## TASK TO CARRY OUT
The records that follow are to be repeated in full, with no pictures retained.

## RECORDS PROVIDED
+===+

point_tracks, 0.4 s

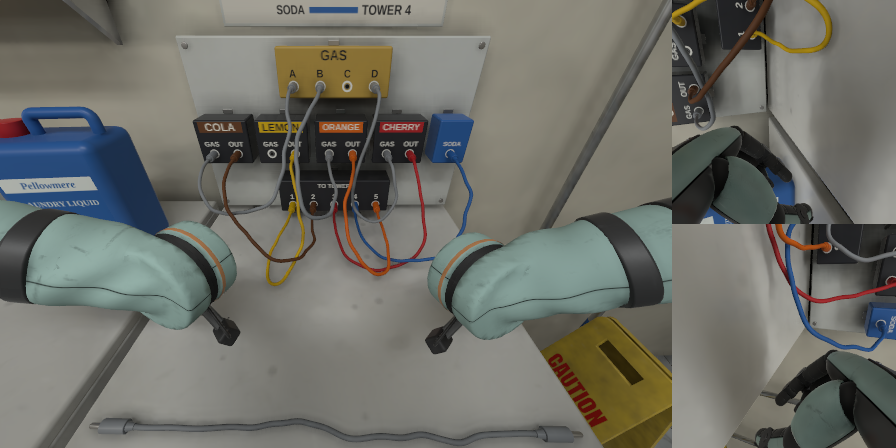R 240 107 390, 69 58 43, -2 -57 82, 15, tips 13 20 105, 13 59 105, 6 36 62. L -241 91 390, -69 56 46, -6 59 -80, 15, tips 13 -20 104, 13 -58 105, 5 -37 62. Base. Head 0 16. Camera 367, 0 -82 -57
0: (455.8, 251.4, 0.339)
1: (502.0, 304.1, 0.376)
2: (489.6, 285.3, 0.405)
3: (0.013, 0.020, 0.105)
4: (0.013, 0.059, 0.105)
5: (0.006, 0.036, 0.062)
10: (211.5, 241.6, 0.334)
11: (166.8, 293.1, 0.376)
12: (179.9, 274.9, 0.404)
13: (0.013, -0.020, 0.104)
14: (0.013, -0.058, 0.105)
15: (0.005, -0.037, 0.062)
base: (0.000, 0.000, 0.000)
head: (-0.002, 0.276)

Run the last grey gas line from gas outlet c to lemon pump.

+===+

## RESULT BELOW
point_tracks, 0.4 s

R 240 107 390, 69 58 43, -2 -57 82, 15, tips 13 20 105, 13 59 105, 6 36 62. L -241 91 390, -69 56 46, -6 59 -80, 15, tips 13 -20 104, 13 -58 105, 5 -37 62. Base. Head 0 16. Camera 367, 0 -82 -57
0: (455.8, 251.4, 0.339)
1: (502.0, 304.1, 0.376)
2: (489.6, 285.3, 0.405)
3: (0.013, 0.020, 0.105)
4: (0.013, 0.059, 0.105)
5: (0.006, 0.036, 0.062)
10: (211.5, 241.6, 0.334)
11: (166.8, 293.1, 0.376)
12: (179.9, 274.9, 0.404)
13: (0.013, -0.020, 0.104)
14: (0.013, -0.058, 0.105)
15: (0.005, -0.037, 0.062)
base: (0.000, 0.000, 0.000)
head: (-0.002, 0.276)

Run the last grey gas line from gas outlet c to lemon pump.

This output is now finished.